Het Parool - Zondag 09 oktober 2022
door: Lorianne van Gelder
Theatermaker Saman Amini is nu ook cabaretier. Met zijn scherpe show laat hij zien dat het wel heel moeilijk wordt gemaakt om ‘erbij te horen.’
Bgasm, wat zou dat betekenen? Is het Arabisch, Koerdisch, Farsi misschien? Hebreeuws? Nee, het is een Nederlands woord, een afkorting zelfs, en voor Saman Amini (Teheran, 1989) het hoogst haalbare. Hij wil bgasm worden: de Best Geïntegreerde Allochtoon Sinds Máxima (BGASM).
Constant zoekend
Amini is een meester in taal. Overigens heeft hij over dat woordje ‘allochtoon’ al vroeg een disclaimer: voortdurend ‘mensen met een migratieachtergrond’ zeggen zou zijn show een half uur langer maken. Nu is dat anderhalf uur, en in die tijd leidt hij het publiek langs zijn aankomst in Nederland in 2000 via zijn jeugd in AZC’s en later in het Brabantse Chaam, naar de Toneelacademie in Maastricht. Constant zoekend naar hoe hij het beste integreert, door mee te doen, mee te dragen en mee te praten.

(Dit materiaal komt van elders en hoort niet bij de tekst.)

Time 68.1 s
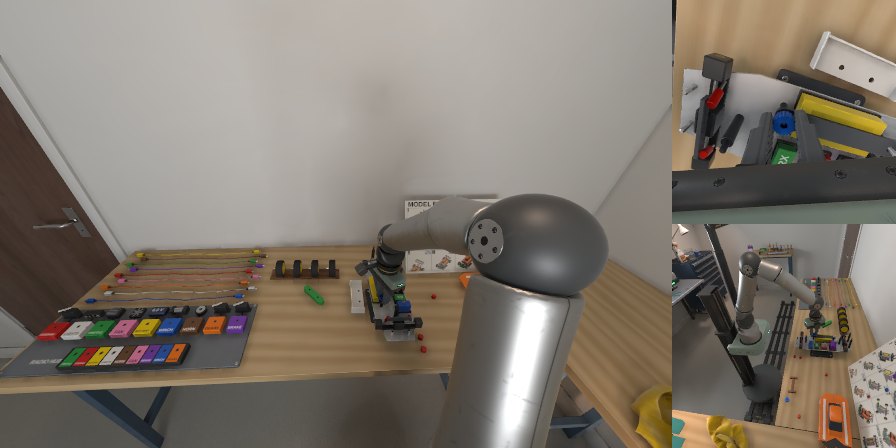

Amini maakte eerder al bejubelde voorstellingen als A Seat at the Table (2017) en Samenloop van omstandigheden (2016-2018), had televisierollen (Van god los, De fractie), was acteur in de gelauwerde marathonvoorstelling The Nation en is verdienstelijk zanger en rapper met een Edisonnominatie op zijn naam. Maar nu waagt hij zich aan cabaret. En dat gaat hem goed af.

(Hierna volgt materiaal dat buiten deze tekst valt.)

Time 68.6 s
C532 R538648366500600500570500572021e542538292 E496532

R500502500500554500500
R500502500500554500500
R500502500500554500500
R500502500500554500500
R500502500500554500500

Van zijn tenen tot zijn stembanden
Hij is niet alleen talig inventief – hoe hij speelt met gezegden, hoe hij beschrijft dat elk woord dat hij leert, hem weer vijf nieuwe woorden doet opzoeken – hij is muzikaal (zowel qua zang, tekst als piano), zijn timing met grappen is scherp, en hij is opvallend sterk in het fysiek transformeren.

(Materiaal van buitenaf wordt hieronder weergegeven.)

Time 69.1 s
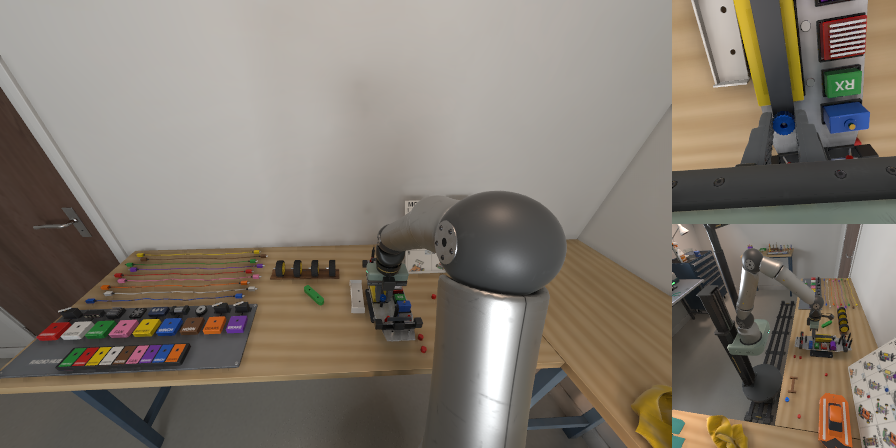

Hij buigt zijn rug en is de schoolmeester in Iran die hem met een kersentak strafte, een lichte aanpassing in postuur met een onbegrijpelijke spraakwaterval en hij is zijn vader (volgens Amini de sgasm, de ‘slechtst geïntegreerde allochtoon sinds Maxima’). Amini beheerst alle registers van zijn lichaam, van zijn tenen tot zijn stembanden, volledig.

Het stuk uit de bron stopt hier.